4 августа 2001 года.

Сегодня занозил ногу о татарник. Больно, зараза! Как там говорится в девизе рыцарей ордена чертополоха? Никто не останется безнаказанным? Нет, не так. Никто не тронет меня безнаказанно. Чёрт + полох (страх, испуг). Одним словом, в самый раз чертей им пугать.

Пока сидел в траве, выковыривая шип из ступни, невольно засмотрелся на цветы мерзкой колючки. Отчего у этой дряни обалденские цветы? А! И кактусы, и розы, если вдуматься, тоже всего лишь дрянные колючки. Только шипы чертополоха утончённее розовых. Шапочки пушистые. Потрогать, так нежнее головок роз. Растение — сама жизнь. Колются, колются, а как зацветут — неземная красота! А может, наоборот, самая что ни на есть земная красота. У каждого в жизни должен быть хоть один такой цветочек, хоть какое-то утешение, отдохновение от колкости бытия. Вот я пока с этим отголоском меча боролся, утешался, глядя на его волшебные цветы, которые он, по сути, защищает этими самыми колючками.

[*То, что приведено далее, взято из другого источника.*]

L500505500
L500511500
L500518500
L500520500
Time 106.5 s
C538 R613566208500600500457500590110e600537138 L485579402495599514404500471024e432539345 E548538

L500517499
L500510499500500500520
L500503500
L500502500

Олеся — мой цветок. Мама — мой цветок. Мила — мой цветок. Пашка, хоть сорняк, тоже — мой цветок.

Так до конца и не вытащил шип. Жди теперь нагноения!

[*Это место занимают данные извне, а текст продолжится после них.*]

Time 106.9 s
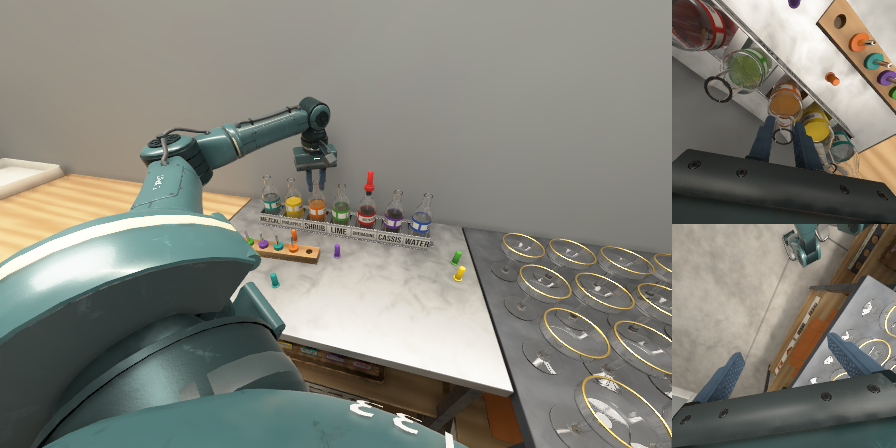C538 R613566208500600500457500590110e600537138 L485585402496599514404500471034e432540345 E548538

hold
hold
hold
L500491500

«Чертополох — в самом слове уже есть чертыханье. Нельзя не чертыхнуться, произнося название этого природного явления из мира растительности. Да и каждый из нас должен быть хоть немножко в колючках, чтобы защитить то нежное и ранимое, что в нас есть».


9 августа 2001 года.

Я пребываю в глубокой жути. Настолько глубокой, что даже не знаю, как об этом писать, что об этом писать. Какие слова призвать себе на помощь?

Он, эта мерзкая великовозрастная паскуда, эта бессовестная безнравственная дрянь, сделал это с Олесей. Он осквернил, опоганил её. Растоптал этот маленький невинный цветок.

И я был рядом, совсем близко, только руку протяни и возьми мерзавца за горло, и ничего не сделал. Меня настолько это поразило, оглушило и пришибло, что я мог только плакать. Но и это делал я совершенно бессознательно.

Больнее всего мне было от того, что ей это понравилось. Мне показалось, она хотела этого больше всего на свете. Он сказал ей: «Я покажу тебе, что делают настоящие мужики с бабами. Верь мне, тебе понравится». Мне же было так худо, будто он надругался надо мной. Я чувствовал каждое его движение, каждый толчок. И всё это сопровождалось моей душераздирающей болью.